The women poets of old days in Chitral, however, concealed their identities due to religious and cultural barriers. However, in modern days, women in Chitral write poetry without concealing their identities. Two folk songs ‘Nan-Doshi’ and ‘Nano Baigal’ are attributed to women poets. More recently, two women have published their poetry books. It suggests that Chitrali society has become more tolerant with the passage of time in accepting women in literary domains.
Poetry and Prose

Annual journal of Khowar–photo by Zakir Zakhmi

The dominant form of literary genre in Chitral has been poetry. Other genres such as short stories and novels are rare. Zafar Ullah Parwaz is the first person to publish a novel ‘Angeristanu’ more recently. Parwaz believes that his novel is a ‘cultural novel’, which takes on the cultural practices of bartering, marriage, travel, games and women emancipation in ancient Chitral. Local critics believe that Parwaz uses a vernacular, which is no more practiced in Chitral. This novel, they believe, is an extraordinary effort to bring back those words, concepts and traditions, which became obsolete in modern days. The novel has a huge demand among Chitrali people, and the copies were sold within weeks after its publication.

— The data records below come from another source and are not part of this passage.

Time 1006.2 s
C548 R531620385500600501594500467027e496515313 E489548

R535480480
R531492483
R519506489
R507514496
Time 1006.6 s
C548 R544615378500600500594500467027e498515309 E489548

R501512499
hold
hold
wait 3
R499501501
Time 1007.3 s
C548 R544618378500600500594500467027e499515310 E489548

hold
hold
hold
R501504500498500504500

The Government and NGO Support to the Literary Activities
The literary activities continue without any support by the district and provincial governments. Chitral has no arts councils to facilitate literary activities. The provincial government has not recognized the poets and writers from Chitral due to the influence of Pashto, the dominant language of Khyber Pakhtunkwa province where Chitral administratively is. The literary events, the poets say, are self-financed. The Sitar makers of Chitral have left their profession, as it doesn’t have potential returns. Flutes and Shehnai makers are long gone. Rubab, a Pushtun musical instrument, is being imported by Chitralis to play in musical events as a replacement of Sitar. Once a thriving business, the profession of Sitar and flute making is dying fast. At local level, it is not encouraged and supported either by the government or NGOs. Chitralis believe that the finest Sitar makers of Sonoghor Valley have long ago said goodbye to the profession, and today Sultan Ghani (himself a famous Sitar player) is the sole Sitar maker in Chitral.

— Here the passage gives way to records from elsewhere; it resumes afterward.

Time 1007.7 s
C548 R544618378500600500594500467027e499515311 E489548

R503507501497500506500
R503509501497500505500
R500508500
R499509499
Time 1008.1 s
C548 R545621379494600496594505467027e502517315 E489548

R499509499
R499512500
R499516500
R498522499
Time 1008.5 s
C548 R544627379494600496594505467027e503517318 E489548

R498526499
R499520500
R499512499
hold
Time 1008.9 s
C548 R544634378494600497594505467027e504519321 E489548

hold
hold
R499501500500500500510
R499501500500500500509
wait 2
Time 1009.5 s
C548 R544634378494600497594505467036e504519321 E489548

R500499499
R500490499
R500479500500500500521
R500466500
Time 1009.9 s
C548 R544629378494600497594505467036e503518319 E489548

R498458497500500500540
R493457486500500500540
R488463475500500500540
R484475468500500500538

The Academy of Letters, Islamabad, is the national institute mandated to promote the diversity of regional literature and to facilitate publishing books in Pakistan’s regional languages. To encourage literary activities, it has launched National Literary Awards, but those awards are given to the poets and writers of English, Urdu, Punjabi, Sindhi, Pushto, Balochi, Saraiki, Brahui and Kashmiri languages. The organization’s website mentions that the awards are “given to the best books in all languages of Pakistan as well as English.”

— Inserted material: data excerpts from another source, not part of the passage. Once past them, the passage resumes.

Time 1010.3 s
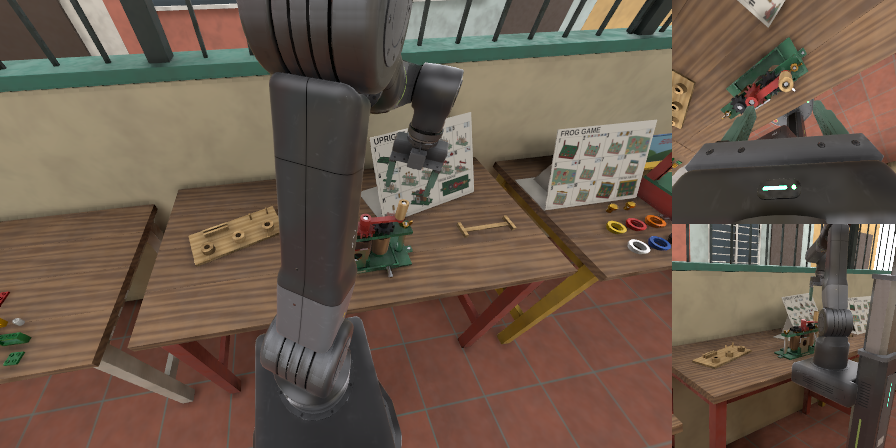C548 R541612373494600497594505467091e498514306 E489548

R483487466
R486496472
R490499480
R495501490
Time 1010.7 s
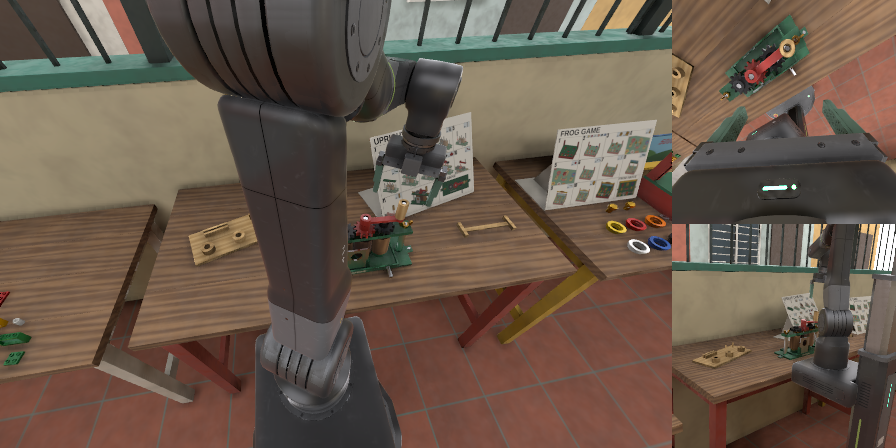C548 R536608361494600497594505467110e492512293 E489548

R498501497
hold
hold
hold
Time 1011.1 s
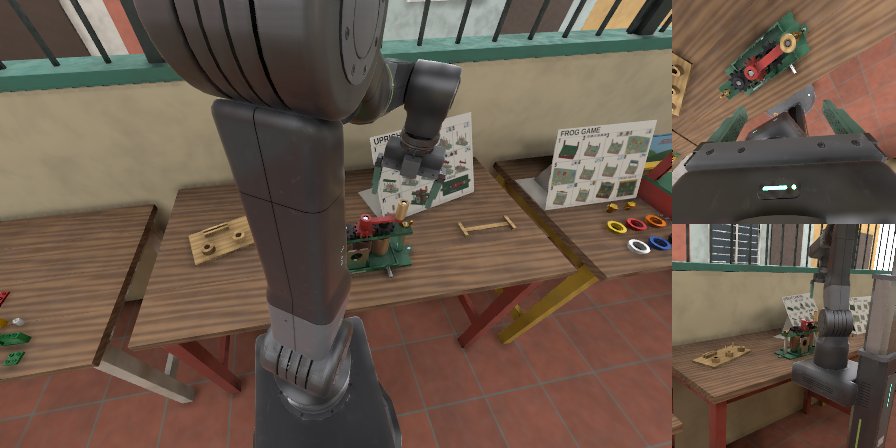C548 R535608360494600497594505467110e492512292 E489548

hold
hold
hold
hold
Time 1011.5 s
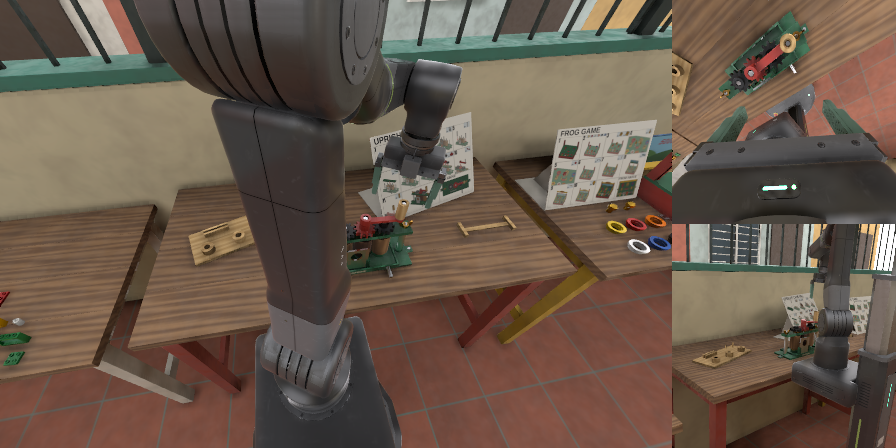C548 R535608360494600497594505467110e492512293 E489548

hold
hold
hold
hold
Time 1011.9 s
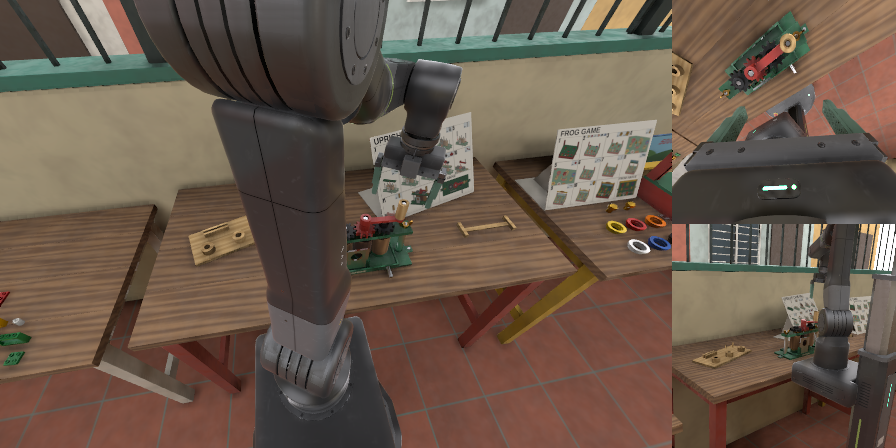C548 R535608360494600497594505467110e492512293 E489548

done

But the fact is it completely ignores the languages of peripheries such as Khowar spoken in Chitral and Ghizer district of Gilgit Baltistan. The Academy also publishes Quarterly Magazine “Adabiyat” without any space given to Khowar language.
The content analysis of the magazines and poetry is yet to be made to explore the message they convey and their social philosophy. However, the need of the hour is to realize that the isolated Chitral Valley provides a perfect example of a rich literary tradition. The government, the NGOs, and the civil society must invest on this tradition and save it from dying in the modern era flourishing technology. Literary activities play great role in ushering peace—an existential need for our society. Relevant stakeholders must encourage and support literary activities for enduring peace and social engagement in Chitral.